Gene for dissected leaves: Arabidopsis thaliana lost the RCO gene over the course of evolution
Spinach looks nothing like parsley, and basil bears no resemblance to thyme. Each plant has a typical leaf shape that can differ even within the same family. The information about what shape leaves will be is stored in the DNA. According to researchers at the Max Planck Institute for Plant Breeding Research in Cologne, the hairy bittercress (Cardamine hirsuta) has a particular gene to thank for its dissected leaves. This homeobox gene inhibits cell proliferation and growth between leaflets, allowing them to separate from each other. The thale cress Arabidopsis thaliana does not have this gene. Therefore, its leaves are not dissected, but simple and entire.
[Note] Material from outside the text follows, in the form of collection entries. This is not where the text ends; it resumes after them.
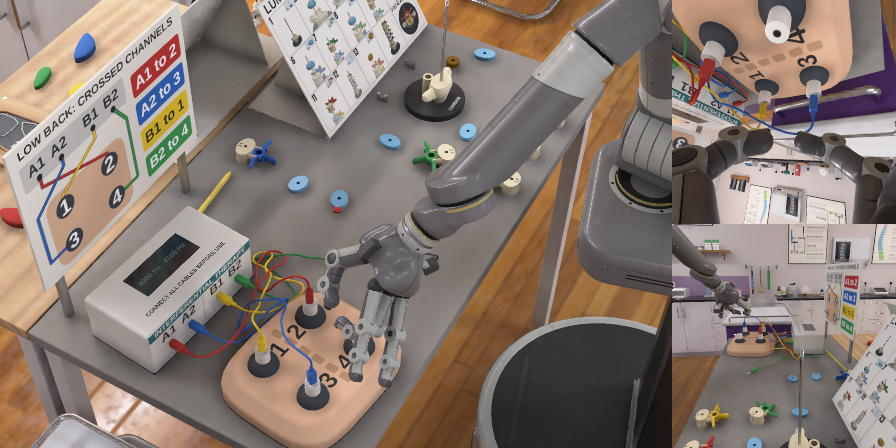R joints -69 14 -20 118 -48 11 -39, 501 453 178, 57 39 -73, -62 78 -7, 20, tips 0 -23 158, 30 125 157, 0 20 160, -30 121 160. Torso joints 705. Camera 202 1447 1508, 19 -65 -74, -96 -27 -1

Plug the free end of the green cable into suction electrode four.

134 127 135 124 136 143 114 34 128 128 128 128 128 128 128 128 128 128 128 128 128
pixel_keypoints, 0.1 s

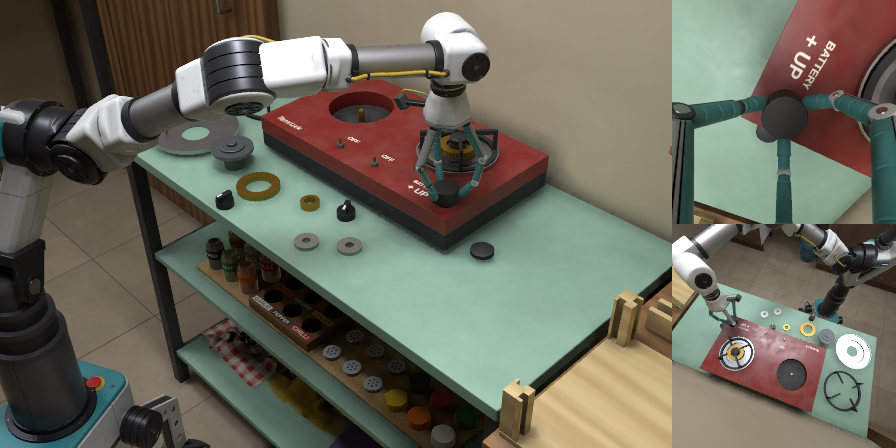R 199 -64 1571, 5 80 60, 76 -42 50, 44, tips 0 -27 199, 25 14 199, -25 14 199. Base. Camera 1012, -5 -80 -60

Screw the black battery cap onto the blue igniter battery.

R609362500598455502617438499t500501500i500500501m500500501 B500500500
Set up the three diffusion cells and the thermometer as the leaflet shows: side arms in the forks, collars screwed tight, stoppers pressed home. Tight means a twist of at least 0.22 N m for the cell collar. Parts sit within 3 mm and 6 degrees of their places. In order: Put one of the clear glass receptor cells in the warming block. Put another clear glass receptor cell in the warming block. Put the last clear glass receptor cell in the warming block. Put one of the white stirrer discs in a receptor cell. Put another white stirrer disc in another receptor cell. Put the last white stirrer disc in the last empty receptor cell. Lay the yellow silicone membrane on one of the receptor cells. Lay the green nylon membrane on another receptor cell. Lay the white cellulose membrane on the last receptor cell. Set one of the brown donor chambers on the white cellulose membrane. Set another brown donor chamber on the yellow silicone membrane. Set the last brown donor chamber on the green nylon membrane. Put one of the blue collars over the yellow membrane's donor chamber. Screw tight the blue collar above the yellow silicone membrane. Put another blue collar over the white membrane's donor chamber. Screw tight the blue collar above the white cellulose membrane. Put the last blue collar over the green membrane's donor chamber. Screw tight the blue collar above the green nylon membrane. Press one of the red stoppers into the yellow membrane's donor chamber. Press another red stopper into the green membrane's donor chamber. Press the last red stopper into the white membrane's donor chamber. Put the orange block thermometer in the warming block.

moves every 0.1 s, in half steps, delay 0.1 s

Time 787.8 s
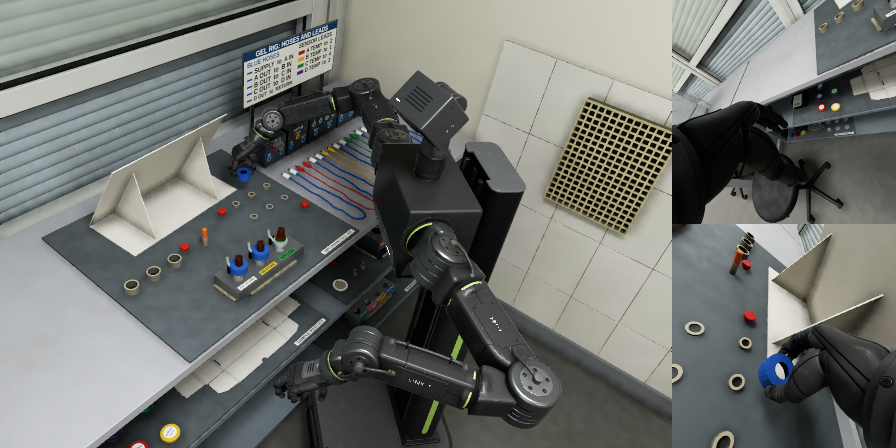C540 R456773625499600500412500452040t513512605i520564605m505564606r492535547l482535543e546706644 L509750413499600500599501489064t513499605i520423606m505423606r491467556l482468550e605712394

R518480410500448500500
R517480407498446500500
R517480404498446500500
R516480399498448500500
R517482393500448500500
Miltos Tsiantis and his colleagues at the Max Planck Institute for Plant Breeding Research in Cologne discovered the new gene when comparing two plants from the Brassicaceae family: Cardamine hirsuta has dissected leaves that form leaflets and Arabidopsis thaliana has simple leaves. The researchers identified the RCO (REDUCED COMPLEXITY) gene, which makes leaves of the hairy bittercress more complex. Arabidopsis lacks this gene and, accordingly, lacks leaflets. RCO is only active in growing leaves. RCO ensures that cell proliferation and growth is prevented in areas of the leaf margin between sites of leaflet formation. "The leaves of Arabidopsis are simple and entire because growth is not inhibited by the RCO gene," explains Tsiantis. "If we had not compared the two plants we would never have discovered this difference, as it is impossible to find a gene where none exists," he adds.
The scientists first identified the RCO gene through a mutation in the hairy bittercress. In the absence of functional RCO the hairy bittercress can no longer produces leaflets. The RCO gene belongs to a cluster of three genes, which arose during evolution through the duplication of a single gene. In the thale cress, the original triple cluster now consists of a single gene. When the scientists return the RCO gene to the thale cress in the laboratory, evolution is partially reversed. "The simple oval leaves of Arabidopsis now develop deep lobes" says Tsiantis, "The fact that the leaf shape becomes complex again through the transfer of the RCO gene alone, shows that most of the apparatus for the formation of leaflets must still be present in the thale cress and was not lost with the RCO gene."
The research team also examined the RCO sequence in greater detail and found it is a Homeobox gene. These genes function like genetic switches in that they activate or deactivate other genes. The scientists also demonstrated that RCO function is restricted to leaf shape; it does not decide whether leaves actually form. The loss of the RCO gene does not give rise to any other visible changes in the hairy bittercress. Therefore, its effect is limited to the inhibition of growth on the leaf margin. RCO does not work with the plant hormone auxin here. This specificity makes RCO a more likely driver of leaf shape evolution than any other genes identified to date. Tsiantis and his colleagues aim to decode its exact functionality in the months to come.
The scientists also examined the two genes which form a cluster with RCO and which arose in the course of evolution through the duplication of a precursor gene. They wanted to find out how the novel function of RCO in promoting leaf complexity arose. Apparently, the main functional difference lies in the control regions of the genes and not in the protein sequences. The control regions dictate when and how the relevant gene is read. If one or other of the two genes is subjected to the effect of the RCO control region, Arabidopsis makes complex leaves. Thus, the dissected leaves of the hairy bittercress are primarily owed to the control region of the RCO gene.